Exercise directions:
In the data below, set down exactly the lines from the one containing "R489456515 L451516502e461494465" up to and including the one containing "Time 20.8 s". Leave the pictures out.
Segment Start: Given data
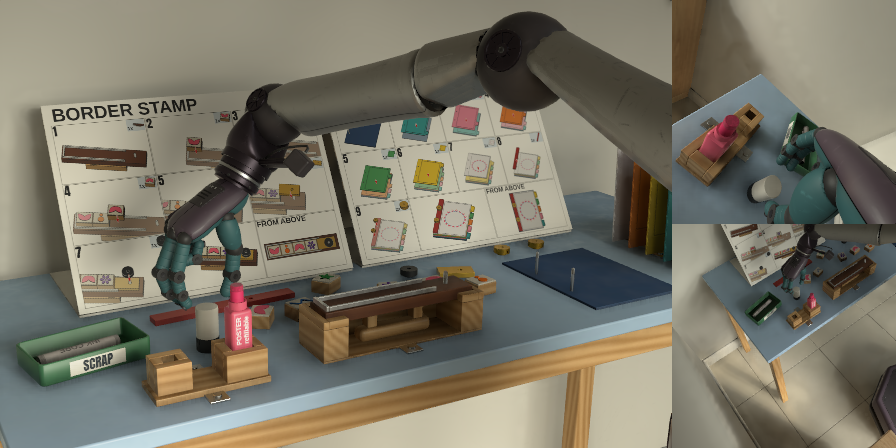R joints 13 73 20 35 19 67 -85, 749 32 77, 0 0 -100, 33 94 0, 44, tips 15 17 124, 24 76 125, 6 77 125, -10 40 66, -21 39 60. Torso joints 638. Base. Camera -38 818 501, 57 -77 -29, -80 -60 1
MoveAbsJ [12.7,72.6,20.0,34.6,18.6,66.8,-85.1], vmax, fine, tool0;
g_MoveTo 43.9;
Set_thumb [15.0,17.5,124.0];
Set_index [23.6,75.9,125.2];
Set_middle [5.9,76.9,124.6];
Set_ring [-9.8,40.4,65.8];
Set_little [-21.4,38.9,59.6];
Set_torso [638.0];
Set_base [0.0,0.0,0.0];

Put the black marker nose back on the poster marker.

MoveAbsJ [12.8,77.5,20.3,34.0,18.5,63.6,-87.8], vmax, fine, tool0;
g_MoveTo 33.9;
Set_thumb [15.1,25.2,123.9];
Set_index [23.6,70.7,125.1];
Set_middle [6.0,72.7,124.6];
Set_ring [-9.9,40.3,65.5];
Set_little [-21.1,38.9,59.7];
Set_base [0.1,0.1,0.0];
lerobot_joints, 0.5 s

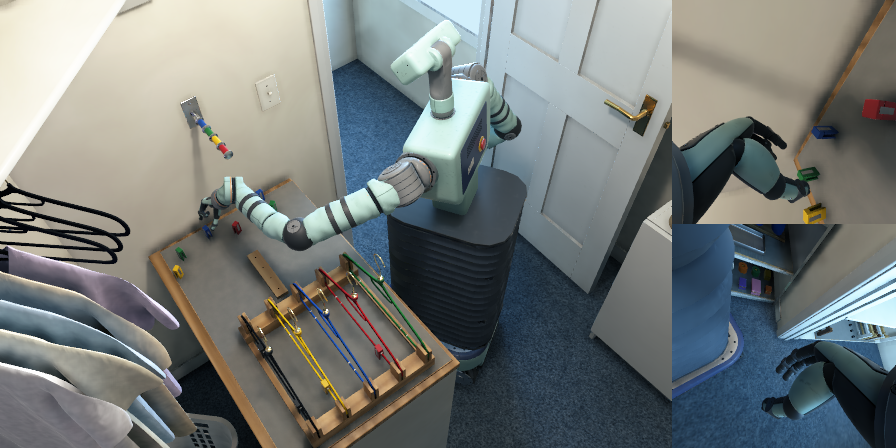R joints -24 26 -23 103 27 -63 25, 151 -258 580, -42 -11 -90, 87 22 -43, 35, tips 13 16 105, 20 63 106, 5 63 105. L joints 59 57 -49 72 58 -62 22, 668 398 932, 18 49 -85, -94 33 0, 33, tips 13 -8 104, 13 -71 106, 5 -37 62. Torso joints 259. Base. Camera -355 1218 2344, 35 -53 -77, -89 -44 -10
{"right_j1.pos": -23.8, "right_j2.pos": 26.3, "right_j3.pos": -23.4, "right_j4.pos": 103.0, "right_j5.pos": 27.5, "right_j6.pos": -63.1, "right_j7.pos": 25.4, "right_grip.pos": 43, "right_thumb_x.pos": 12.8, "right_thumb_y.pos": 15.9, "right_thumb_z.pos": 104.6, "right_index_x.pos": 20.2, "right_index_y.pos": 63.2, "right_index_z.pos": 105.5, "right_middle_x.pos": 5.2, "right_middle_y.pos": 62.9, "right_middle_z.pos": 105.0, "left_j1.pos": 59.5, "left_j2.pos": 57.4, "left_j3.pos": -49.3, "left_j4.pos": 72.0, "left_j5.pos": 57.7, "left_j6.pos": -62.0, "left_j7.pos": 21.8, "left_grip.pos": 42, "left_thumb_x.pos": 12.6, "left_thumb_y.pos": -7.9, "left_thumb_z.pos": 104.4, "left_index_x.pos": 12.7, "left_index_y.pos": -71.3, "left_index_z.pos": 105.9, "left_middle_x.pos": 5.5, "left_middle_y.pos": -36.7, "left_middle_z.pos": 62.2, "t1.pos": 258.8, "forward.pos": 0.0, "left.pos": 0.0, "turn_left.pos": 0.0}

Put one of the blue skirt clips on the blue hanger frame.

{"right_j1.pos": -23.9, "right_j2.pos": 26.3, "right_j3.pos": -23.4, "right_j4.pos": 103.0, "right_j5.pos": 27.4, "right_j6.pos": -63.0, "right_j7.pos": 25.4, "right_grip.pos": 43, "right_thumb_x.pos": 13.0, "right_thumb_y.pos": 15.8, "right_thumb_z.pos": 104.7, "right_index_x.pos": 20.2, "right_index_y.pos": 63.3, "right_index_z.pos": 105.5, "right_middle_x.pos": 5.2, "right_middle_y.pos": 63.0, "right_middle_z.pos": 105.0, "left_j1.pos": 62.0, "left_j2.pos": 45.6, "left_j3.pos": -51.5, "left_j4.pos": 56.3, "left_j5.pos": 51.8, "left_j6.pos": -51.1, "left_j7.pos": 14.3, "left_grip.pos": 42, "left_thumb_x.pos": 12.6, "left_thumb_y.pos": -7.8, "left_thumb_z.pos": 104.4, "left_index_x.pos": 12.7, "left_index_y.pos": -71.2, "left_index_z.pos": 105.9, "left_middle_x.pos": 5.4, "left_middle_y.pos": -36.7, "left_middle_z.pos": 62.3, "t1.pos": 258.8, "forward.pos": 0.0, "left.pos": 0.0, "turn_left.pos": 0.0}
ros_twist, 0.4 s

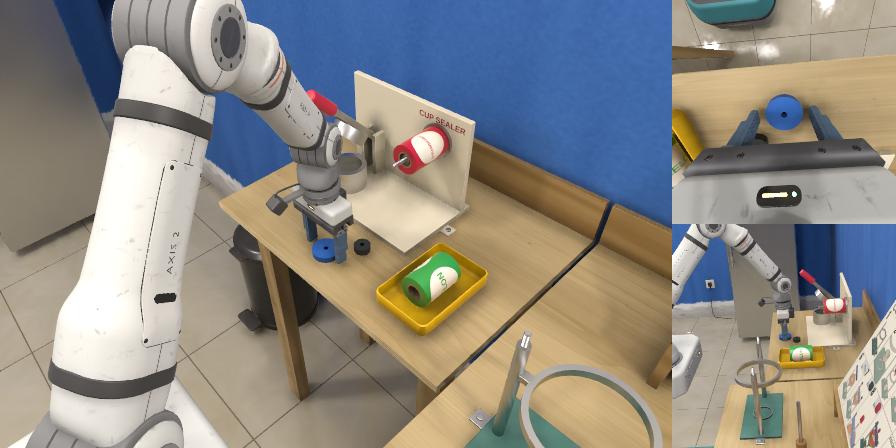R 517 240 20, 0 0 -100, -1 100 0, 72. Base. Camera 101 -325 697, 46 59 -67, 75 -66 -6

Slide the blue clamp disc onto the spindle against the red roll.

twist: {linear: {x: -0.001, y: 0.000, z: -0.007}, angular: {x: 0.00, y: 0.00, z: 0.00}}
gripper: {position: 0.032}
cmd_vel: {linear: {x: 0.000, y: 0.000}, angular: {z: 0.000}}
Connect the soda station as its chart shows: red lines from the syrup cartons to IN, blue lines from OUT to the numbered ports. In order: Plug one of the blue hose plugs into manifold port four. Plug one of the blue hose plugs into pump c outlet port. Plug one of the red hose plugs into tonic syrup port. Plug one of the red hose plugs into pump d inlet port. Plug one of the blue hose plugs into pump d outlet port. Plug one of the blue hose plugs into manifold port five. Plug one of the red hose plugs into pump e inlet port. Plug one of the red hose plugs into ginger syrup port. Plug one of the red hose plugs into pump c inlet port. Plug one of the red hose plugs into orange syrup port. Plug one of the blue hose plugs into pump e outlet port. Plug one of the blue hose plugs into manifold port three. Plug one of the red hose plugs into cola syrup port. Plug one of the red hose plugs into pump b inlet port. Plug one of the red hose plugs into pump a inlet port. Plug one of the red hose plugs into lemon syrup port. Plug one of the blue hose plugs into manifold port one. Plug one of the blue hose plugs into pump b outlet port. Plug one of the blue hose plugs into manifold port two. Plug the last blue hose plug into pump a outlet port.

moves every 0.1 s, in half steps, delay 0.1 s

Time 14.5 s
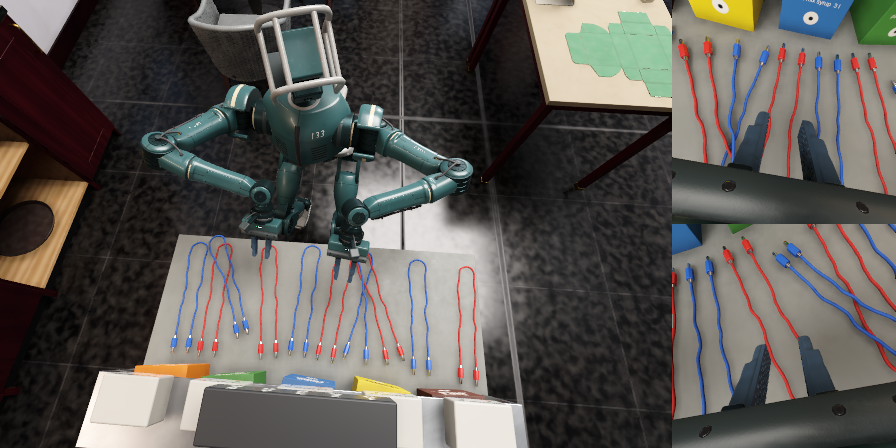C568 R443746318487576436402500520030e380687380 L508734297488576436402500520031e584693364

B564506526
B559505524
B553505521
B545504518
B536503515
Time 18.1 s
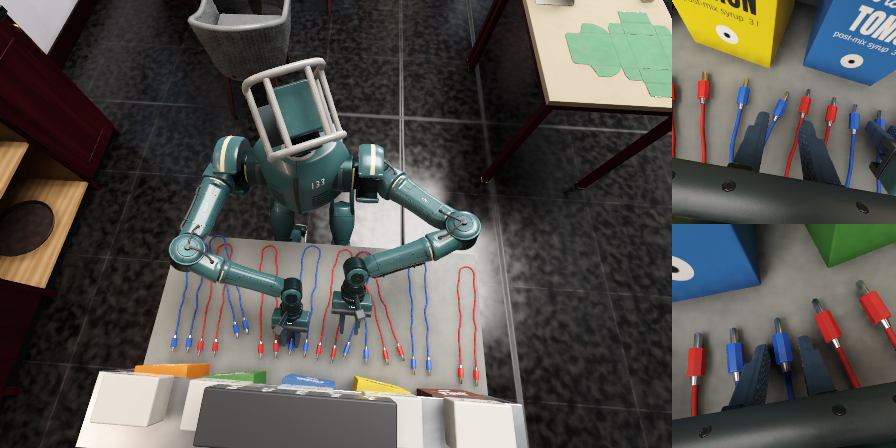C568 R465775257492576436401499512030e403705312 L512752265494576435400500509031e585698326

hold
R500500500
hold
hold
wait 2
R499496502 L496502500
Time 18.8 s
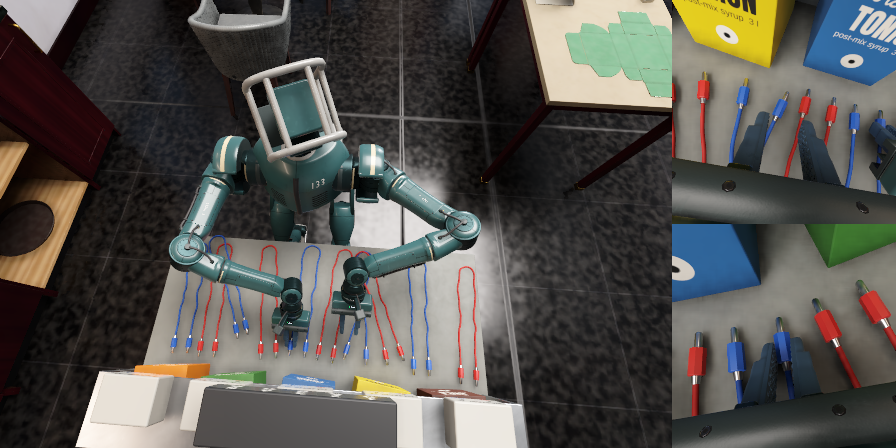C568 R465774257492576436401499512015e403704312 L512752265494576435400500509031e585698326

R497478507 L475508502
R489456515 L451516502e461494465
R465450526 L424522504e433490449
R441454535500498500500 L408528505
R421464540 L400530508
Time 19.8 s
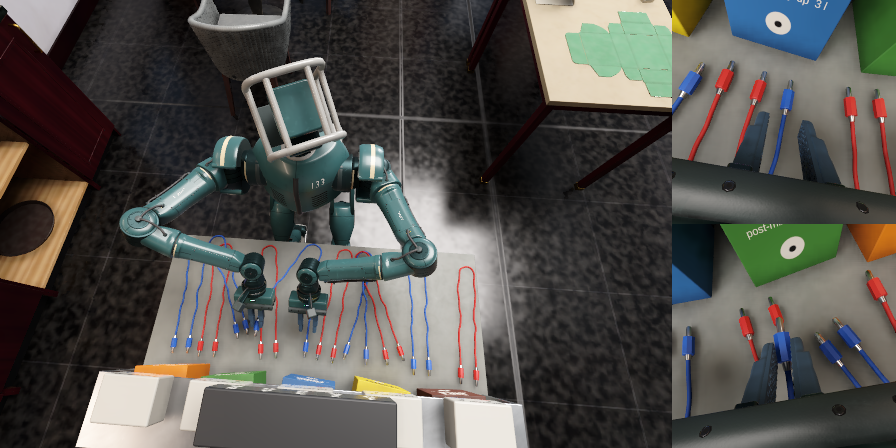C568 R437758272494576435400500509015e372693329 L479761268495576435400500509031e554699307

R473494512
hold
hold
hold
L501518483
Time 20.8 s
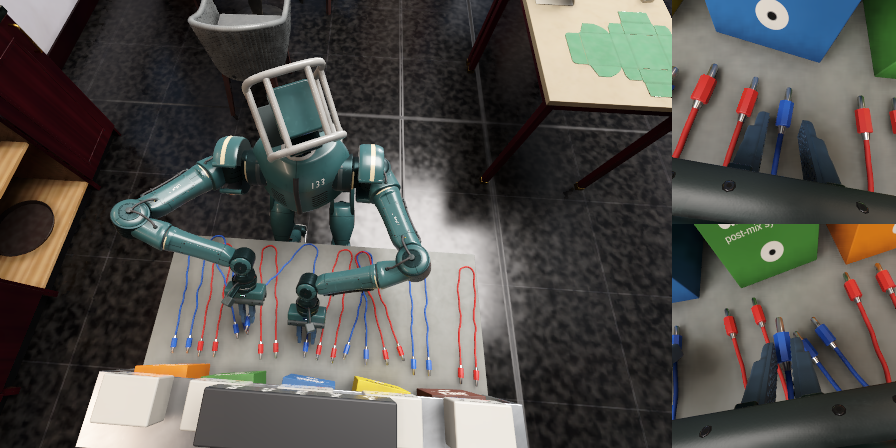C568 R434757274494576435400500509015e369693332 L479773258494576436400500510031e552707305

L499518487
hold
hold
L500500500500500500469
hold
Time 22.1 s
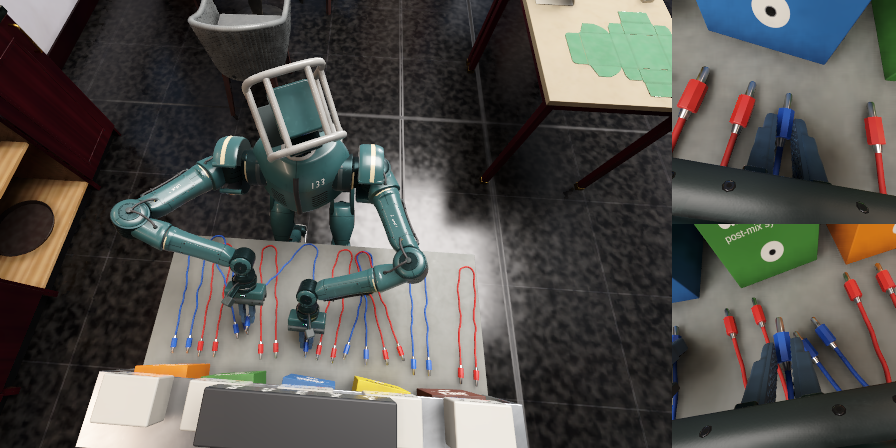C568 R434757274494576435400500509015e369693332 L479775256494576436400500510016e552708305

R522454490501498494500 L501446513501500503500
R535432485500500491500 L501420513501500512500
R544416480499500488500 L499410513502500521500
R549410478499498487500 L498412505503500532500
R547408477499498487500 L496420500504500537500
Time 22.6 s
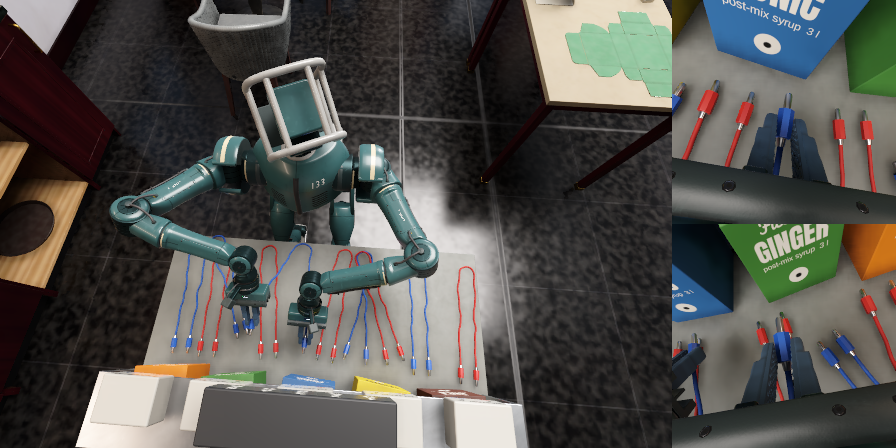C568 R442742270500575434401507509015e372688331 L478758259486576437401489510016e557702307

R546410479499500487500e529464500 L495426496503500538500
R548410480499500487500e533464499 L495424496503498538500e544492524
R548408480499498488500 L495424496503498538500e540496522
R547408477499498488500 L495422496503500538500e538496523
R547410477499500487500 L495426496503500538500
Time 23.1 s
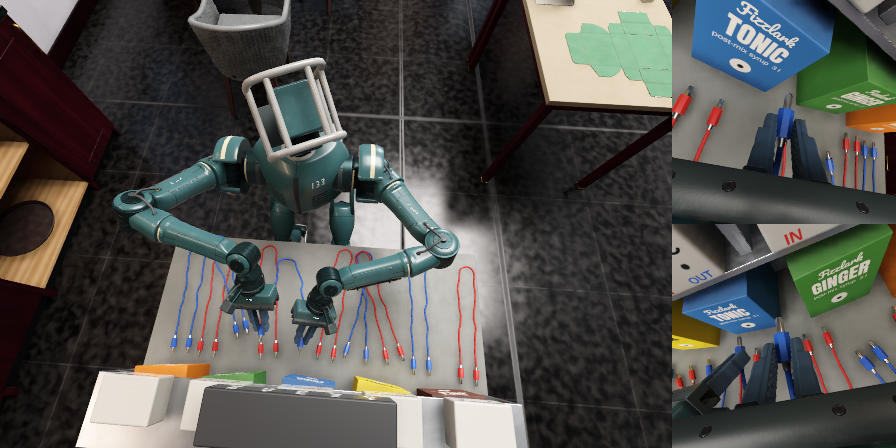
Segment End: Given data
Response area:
R489456515 L451516502e461494465
R465450526 L424522504e433490449
R441454535500498500500 L408528505
R421464540 L400530508
Time 19.8 s
C568 R437758272494576435400500509015e372693329 L479761268495576435400500509031e554699307

R473494512
hold
hold
hold
L501518483
Time 20.8 s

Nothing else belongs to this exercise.